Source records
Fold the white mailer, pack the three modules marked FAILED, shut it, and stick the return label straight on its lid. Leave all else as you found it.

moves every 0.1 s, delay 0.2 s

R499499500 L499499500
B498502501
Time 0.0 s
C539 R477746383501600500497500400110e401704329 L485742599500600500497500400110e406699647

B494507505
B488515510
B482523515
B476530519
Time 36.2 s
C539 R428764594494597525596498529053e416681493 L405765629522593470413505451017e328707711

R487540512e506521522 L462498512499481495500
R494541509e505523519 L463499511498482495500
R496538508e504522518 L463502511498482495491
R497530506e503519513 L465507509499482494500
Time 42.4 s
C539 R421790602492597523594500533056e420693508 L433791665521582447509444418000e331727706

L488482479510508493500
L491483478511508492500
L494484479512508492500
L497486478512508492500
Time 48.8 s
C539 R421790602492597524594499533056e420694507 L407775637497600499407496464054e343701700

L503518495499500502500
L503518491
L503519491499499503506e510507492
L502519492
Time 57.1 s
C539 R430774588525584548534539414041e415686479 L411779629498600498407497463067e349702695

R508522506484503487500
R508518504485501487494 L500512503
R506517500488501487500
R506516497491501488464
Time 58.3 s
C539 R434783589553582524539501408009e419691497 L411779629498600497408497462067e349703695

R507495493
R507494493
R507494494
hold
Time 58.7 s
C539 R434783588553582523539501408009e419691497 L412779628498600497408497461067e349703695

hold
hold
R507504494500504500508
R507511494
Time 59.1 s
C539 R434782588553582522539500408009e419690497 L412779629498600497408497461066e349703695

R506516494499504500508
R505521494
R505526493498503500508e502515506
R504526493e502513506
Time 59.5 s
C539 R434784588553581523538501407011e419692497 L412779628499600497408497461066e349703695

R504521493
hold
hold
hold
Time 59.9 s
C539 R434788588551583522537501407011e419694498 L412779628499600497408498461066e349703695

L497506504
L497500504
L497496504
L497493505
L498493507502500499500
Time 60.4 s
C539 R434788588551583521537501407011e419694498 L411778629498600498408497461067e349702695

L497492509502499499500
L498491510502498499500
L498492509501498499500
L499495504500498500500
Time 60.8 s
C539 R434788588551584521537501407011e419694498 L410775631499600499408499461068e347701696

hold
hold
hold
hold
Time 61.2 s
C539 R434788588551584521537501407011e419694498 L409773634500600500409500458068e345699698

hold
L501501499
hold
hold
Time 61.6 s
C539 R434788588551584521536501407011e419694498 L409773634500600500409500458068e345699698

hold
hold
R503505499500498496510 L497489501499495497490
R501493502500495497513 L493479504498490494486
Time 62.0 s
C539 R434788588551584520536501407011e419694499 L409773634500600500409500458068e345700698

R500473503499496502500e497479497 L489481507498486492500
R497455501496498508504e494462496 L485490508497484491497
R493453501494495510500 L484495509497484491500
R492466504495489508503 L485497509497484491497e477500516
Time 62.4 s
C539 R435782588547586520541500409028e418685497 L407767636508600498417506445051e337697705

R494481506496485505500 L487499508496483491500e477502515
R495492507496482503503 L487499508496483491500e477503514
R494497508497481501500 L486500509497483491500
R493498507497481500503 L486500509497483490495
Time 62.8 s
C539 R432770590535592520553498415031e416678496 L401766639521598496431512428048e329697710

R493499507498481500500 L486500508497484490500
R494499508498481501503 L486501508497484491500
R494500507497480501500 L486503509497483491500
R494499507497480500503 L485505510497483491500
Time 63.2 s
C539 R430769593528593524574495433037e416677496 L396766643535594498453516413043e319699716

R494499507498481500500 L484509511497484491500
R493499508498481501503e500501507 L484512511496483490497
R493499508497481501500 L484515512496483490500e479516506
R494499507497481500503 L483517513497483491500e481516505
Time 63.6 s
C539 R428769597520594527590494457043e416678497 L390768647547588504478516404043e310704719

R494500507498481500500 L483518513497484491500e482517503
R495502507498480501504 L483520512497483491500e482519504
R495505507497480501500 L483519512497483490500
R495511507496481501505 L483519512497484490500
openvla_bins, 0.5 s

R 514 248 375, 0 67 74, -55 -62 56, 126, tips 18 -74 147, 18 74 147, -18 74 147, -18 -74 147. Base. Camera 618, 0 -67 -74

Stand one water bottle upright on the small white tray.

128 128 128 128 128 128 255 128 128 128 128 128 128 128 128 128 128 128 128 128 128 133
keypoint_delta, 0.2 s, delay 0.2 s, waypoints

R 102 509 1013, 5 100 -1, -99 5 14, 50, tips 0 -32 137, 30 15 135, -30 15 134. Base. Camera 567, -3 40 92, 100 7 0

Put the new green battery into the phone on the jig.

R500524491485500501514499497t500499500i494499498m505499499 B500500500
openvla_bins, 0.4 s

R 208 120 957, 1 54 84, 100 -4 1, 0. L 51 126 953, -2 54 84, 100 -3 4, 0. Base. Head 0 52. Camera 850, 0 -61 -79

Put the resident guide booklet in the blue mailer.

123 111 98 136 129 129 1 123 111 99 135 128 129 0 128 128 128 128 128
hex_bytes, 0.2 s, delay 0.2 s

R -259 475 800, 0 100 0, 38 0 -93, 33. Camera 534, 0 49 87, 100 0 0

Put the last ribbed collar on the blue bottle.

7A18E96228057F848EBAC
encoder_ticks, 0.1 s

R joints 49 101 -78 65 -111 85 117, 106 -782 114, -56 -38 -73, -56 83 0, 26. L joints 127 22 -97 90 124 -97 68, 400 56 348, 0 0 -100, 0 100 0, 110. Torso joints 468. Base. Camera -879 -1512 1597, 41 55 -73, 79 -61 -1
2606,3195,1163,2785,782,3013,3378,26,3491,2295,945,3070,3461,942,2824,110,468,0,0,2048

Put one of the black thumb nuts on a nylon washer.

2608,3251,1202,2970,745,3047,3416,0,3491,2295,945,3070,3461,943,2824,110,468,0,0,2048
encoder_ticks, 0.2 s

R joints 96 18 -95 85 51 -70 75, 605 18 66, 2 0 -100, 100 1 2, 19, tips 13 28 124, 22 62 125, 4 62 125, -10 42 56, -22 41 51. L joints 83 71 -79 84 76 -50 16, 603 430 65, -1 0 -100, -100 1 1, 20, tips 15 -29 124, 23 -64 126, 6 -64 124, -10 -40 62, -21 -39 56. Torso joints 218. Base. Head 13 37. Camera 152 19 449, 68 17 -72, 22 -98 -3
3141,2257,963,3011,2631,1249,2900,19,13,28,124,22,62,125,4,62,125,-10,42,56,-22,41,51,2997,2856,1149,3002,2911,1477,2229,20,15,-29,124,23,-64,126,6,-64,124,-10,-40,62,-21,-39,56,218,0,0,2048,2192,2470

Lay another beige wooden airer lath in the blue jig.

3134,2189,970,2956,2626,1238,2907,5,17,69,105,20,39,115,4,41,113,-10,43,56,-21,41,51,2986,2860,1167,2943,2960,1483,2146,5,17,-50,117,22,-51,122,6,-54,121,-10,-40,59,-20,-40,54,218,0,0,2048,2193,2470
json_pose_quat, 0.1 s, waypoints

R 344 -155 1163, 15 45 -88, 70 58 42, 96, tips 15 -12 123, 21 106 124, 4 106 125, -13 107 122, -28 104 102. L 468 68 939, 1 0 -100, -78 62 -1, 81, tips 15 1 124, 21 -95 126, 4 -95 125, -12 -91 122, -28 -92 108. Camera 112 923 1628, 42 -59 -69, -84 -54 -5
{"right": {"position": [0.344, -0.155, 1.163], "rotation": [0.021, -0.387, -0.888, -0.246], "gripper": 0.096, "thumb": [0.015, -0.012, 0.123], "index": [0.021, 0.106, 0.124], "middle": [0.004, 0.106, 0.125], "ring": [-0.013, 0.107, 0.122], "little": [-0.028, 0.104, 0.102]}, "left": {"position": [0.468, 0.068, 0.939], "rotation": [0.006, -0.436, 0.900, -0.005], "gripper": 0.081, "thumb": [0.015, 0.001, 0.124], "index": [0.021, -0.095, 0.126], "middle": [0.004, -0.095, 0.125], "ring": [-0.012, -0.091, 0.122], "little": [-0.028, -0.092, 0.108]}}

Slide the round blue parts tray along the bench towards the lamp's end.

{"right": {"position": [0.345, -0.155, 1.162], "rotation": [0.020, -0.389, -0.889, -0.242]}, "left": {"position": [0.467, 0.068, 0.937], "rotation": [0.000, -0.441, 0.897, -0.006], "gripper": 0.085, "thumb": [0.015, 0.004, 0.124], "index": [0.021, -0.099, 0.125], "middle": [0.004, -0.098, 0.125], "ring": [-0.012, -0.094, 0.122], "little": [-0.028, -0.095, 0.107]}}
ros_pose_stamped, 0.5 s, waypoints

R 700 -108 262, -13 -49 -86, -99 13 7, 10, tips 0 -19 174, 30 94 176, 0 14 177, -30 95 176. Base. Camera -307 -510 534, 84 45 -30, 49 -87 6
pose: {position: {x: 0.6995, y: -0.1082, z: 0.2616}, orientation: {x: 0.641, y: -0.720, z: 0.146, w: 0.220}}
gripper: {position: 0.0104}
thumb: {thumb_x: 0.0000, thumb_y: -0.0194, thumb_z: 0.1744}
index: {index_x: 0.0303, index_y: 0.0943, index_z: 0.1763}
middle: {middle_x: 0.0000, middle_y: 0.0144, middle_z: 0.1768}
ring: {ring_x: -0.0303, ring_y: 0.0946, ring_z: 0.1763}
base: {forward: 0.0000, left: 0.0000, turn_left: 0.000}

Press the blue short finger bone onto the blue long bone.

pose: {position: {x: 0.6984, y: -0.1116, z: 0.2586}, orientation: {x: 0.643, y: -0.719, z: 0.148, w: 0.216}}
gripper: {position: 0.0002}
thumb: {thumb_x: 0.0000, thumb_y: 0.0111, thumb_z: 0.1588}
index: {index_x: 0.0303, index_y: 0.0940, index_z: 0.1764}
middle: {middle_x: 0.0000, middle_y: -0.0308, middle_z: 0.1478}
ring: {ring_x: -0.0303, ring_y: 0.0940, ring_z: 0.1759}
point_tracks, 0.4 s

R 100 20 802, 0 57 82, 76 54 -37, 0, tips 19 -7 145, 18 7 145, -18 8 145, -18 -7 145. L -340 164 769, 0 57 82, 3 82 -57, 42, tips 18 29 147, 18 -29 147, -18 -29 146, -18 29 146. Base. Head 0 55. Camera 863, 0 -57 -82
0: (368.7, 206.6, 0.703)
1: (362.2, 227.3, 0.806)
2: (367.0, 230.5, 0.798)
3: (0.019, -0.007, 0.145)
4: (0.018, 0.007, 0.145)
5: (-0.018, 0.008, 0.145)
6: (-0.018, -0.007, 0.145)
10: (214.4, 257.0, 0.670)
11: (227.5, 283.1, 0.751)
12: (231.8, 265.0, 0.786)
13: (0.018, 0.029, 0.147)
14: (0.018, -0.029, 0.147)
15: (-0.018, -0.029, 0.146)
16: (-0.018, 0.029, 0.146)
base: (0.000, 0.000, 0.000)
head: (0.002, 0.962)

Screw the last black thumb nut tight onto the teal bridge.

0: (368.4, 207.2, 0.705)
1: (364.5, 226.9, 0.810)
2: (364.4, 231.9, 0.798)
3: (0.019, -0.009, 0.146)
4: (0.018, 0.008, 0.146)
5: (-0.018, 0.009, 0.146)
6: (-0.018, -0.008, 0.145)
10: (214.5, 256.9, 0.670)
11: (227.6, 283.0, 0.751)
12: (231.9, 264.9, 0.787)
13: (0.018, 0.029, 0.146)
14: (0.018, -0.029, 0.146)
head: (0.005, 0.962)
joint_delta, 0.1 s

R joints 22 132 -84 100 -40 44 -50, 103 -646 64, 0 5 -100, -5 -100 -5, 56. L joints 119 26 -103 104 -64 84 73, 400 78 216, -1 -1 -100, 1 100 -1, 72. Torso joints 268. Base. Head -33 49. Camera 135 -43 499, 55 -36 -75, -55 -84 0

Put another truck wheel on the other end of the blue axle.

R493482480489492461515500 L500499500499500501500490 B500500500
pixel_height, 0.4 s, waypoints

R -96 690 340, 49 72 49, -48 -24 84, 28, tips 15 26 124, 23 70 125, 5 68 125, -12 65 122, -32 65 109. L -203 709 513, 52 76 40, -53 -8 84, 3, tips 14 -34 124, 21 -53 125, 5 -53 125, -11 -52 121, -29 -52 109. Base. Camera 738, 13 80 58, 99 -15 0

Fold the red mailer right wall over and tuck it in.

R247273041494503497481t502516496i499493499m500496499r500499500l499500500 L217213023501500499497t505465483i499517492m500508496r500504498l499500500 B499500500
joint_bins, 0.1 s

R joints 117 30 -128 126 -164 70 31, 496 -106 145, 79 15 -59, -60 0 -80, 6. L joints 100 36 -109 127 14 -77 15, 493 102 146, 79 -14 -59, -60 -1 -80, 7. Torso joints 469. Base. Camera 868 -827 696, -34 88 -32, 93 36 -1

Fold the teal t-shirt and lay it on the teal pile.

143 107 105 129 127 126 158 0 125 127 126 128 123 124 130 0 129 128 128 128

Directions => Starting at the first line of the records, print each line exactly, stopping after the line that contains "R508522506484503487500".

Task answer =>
Fold the white mailer, pack the three modules marked FAILED, shut it, and stick the return label straight on its lid. Leave all else as you found it.

moves every 0.1 s, delay 0.2 s

R499499500 L499499500
B498502501
Time 0.0 s
C539 R477746383501600500497500400110e401704329 L485742599500600500497500400110e406699647

B494507505
B488515510
B482523515
B476530519
Time 36.2 s
C539 R428764594494597525596498529053e416681493 L405765629522593470413505451017e328707711

R487540512e506521522 L462498512499481495500
R494541509e505523519 L463499511498482495500
R496538508e504522518 L463502511498482495491
R497530506e503519513 L465507509499482494500
Time 42.4 s
C539 R421790602492597523594500533056e420693508 L433791665521582447509444418000e331727706

L488482479510508493500
L491483478511508492500
L494484479512508492500
L497486478512508492500
Time 48.8 s
C539 R421790602492597524594499533056e420694507 L407775637497600499407496464054e343701700

L503518495499500502500
L503518491
L503519491499499503506e510507492
L502519492
Time 57.1 s
C539 R430774588525584548534539414041e415686479 L411779629498600498407497463067e349702695

R508522506484503487500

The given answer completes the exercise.